Soon thereafter, Marius ran for the aedileship and lost. This loss was at least in part due to the enmity of the Metelli. In 116 BC he barely won election as praetor for the following year (presumably coming in sixth) and was promptly accused of ambitus (electoral corruption). He barely won acquittal on this charge, and spent an uneventful year as praetor in Rome (as Urban Praetor, Peregrine Praetor or President of the extortion court). In 114 BC, Marius' imperium was prorogued and he was sent to govern Hispania Ulterior (Further Spain), where he engaged in some sort of minor military operation: according to Plutarch, he cleared away the robbers whilst robbery was still considered a noble occupation by the local people. During this period in Roman history governors seem regularly to have served two years in Hispania, so he was probably replaced in 113 BC.
He received no triumph on his return and did not apparently run for the consulship, but he did marry Julia, the aunt of Julius Caesar.
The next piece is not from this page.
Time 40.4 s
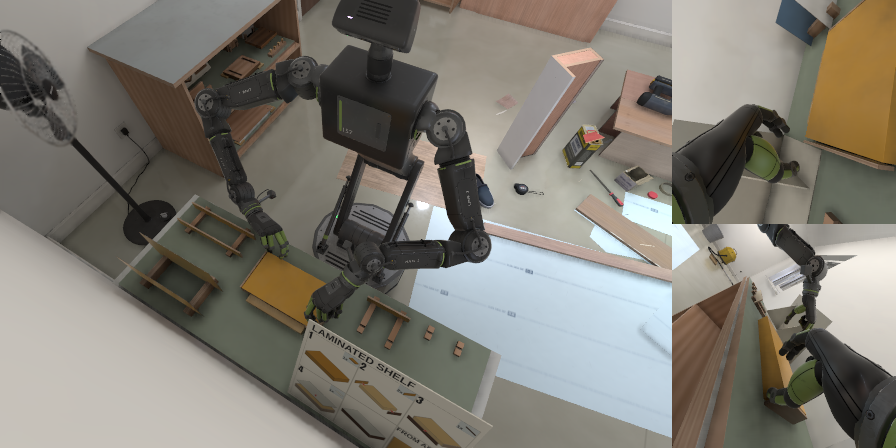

The Julii Caesares were a patrician family, but at this period seem to have found it hard to advance above the praetorship (only once in the 2nd century – in 157 BC – did a member of the family become consul). To judge by this marriage, Marius had apparently achieved some substantial political or financial influence by this point (possibly from his governship in Hispania).
Subordinate to Metellus
The Marii were the inherited clients of the Caecilii Metelli and a Caecilius Metellus had aided Marius' campaign for the tribunate. Although he seems to have had a break with the Metelli as a result of the laws he passed while tribune, the rupture was not permanent, since in 109 BC Quintus Caecilius Metellus took Marius with him as his legate on his campaign against Jugurtha. Legates (legati) were originally simply envoys sent by the Senate, but men appointed as legates by the Senate were used by generals as subordinate commanders, usually becoming the general's most trusted lieutenant. Hence, Metellus had to have asked the Senate to appoint Marius as legate to allow him to serve as Metellus' subordinate. In Sallust's long account of Metellus' campaign no other legates are mentioned, so it is assumed that Marius was Metellus's senior subordinate and right-hand man. Thus Metellus was using Marius' military experience, while Marius was strengthening his position to run for the consulship. The rupture in 119 BC may have been exaggerated after the fact in light of his later and much more serious disagreement with Metellus about Numidia.
Run for the consulship
By 108 BC, Marius conceived the desire to run for the consulship. Despite lack of approval from Metellus (brought on by Marius' status as a novus homo) who instead advised Marius to wait and run with Metellus' son (who was only twenty, which would signify a campaign 20 years in the future) Marius began to campaign for the consulship. Sallust claims that this was catalyzed, in part, by a fortune-teller who "told him that great and wonderful things were presaged to him that he might therefore pursue whatever designs he had formed trusting to the gods for success, and that he might try fortune as often as he pleased for that all his undertakings would prosper." Marius soon earned the respect of the troops by his conduct towards them, eating his meals with them and proving he was not afraid to share in any of their labours. He also won over the Italian traders by claiming that he could capture Jugurtha in a few days with half Metellus' troops. Both groups wrote home in praise of him, suggesting that he could end the war quickly unlike Metellus, who was pursuing a policy of methodically subduing the countryside. Eventually Metellus gave in, realizing that it was counterproductive to have a resentful subordinate.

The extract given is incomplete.